Above is the tag cloud I ended up with. My approach to tagging on CiteULike was designed to be intentionally organic and sub-optimal, in an attempt to replicate natural folksonomy development. I avoided using the “view all tags” button when tagging articles in order to reflect the ways in which multiple users can create redundancies based on different perceptions of which components matter most when creating tags.
The most visible artifacts of that are the network-networks and practice-practices pairs; the circumstances under which those arose were, in review, cases where one article or group of articles dealt specifically with the singular. theoretical concept (in terms of a specific framework, often) while another dealt with more general references and direct applications in practice. Thus, they are not perfectly identical in intent, but to an outside observer that is not evident.
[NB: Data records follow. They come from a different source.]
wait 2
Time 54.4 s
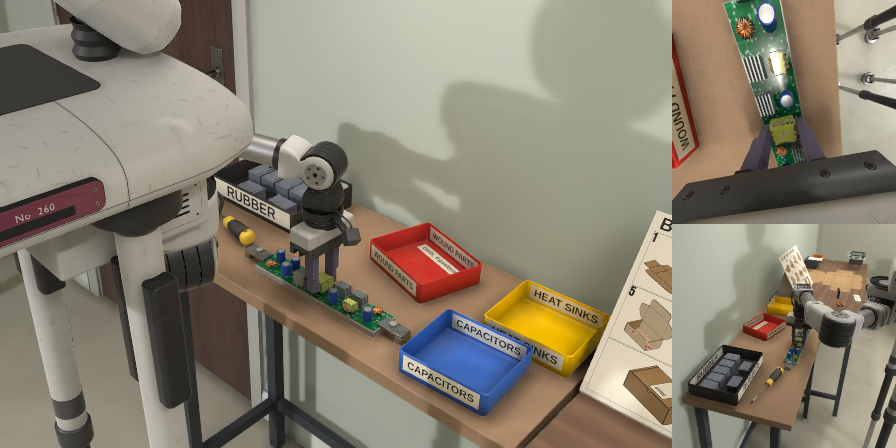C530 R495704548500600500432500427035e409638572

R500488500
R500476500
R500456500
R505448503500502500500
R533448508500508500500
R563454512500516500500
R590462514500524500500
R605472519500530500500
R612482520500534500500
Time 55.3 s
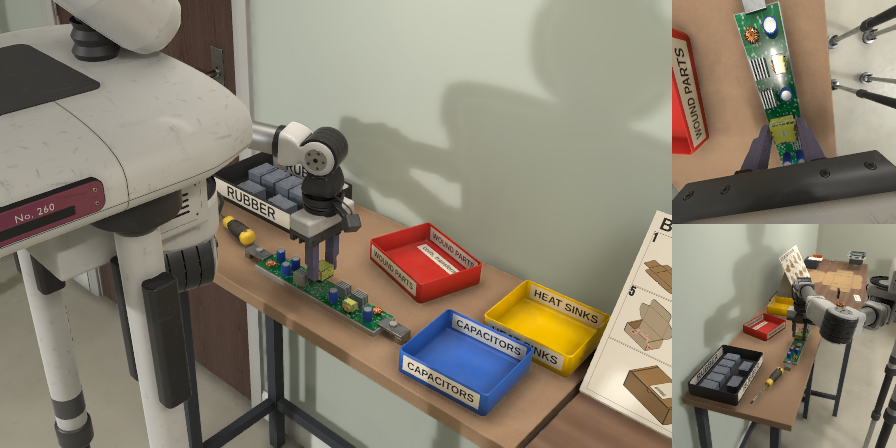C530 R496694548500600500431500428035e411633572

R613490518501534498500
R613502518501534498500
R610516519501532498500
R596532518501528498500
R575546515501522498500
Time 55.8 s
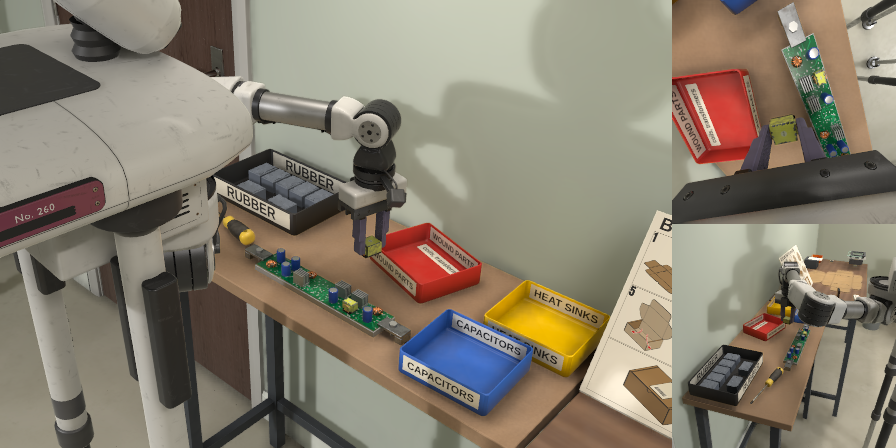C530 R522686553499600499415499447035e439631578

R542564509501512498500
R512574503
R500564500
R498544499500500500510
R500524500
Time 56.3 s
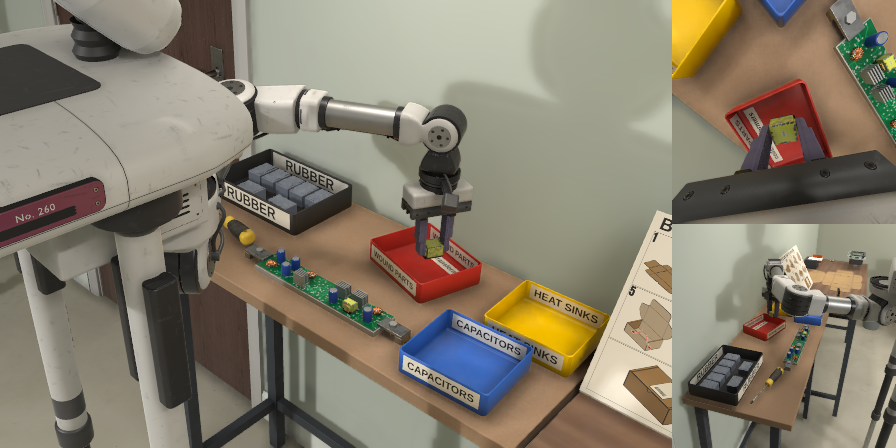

“Knowledge” is by far the most prominent tag. This is due to the core principle I retained throughout the semester in my tagging efforts, that I would orient everything around that single concept, branching off into more specific expressions and variations according to the focus of a given article-“information” when that was being dealt with as an explicit distinction from knowledge, for example. Predictably, “management”, “organization”, and “transfer” were three other major tags, as each represents a core expression of knowledge in the literature.
A number of infrequently-used tags also exist. These generally emerged when an article had an overwhelming focus on a specific idea to the point where it was about that in particular; the concept of knowledge “stickiness” is a good example of this type of tag.
In hindsight, this approach was too generalized and natural. My efforts reflected the natural formation of a folksonomy in form but not in depth, as a single individual is ultimately incapable of processing the same quantity of material which goes into the construction of a folksonomy. It would likely take several times this many articles and a much more comprehensive tagging effort (a minimum of 6-7 tags per article) in order to accurately reflect the patterns of such a system.
It also lacked the strong structure of a traditional organized vocabulary, or even of a culled folksonomy, being bound only by a single guiding principle rather than a set of criteria for what types of tags should be employed, which variation of a given tag should be used, &c.
For a project of similar scope and time span, in future I would use the following design, or set of requirements. First, I would develop a core set of five or six essential tags, and then limit myself to using no more than four or five for any single article. This would ensure a strong basis for comparison on key features while preventing over-generalization based on rationalizations that almost every article touches upon almost every core issue in some regard. Likely this would also contain a measure of reform in term construction, phrasing these core terms as “Knowledge_(#Area of interest#)” to eliminate the use of the plain “Knowledge” tag as a meaningless label applied to every article.
Following that, I would enforce a mandate on myself that I include at least three area-specific tags for each work dealing with the more detailed and specialized content of the piece. These tags would be bound to apply to no more than half of the total volume of articles and no fewer than two total. Additionally, I would allow for up to three article-specific tags per work, to cover important concepts not discussed anywhere else in the literature as well as authors’ unique terms and phrases.
Although this is rather more structure than would normally be seen in a folksonomy, this sort of approach is not quite a true folksonomy, as it consists of only a single contributing individual. As an aside, it might be interesting to construct an overall class folksonomy drawing from each participant’s tags to create a larger impression of tagging patterns.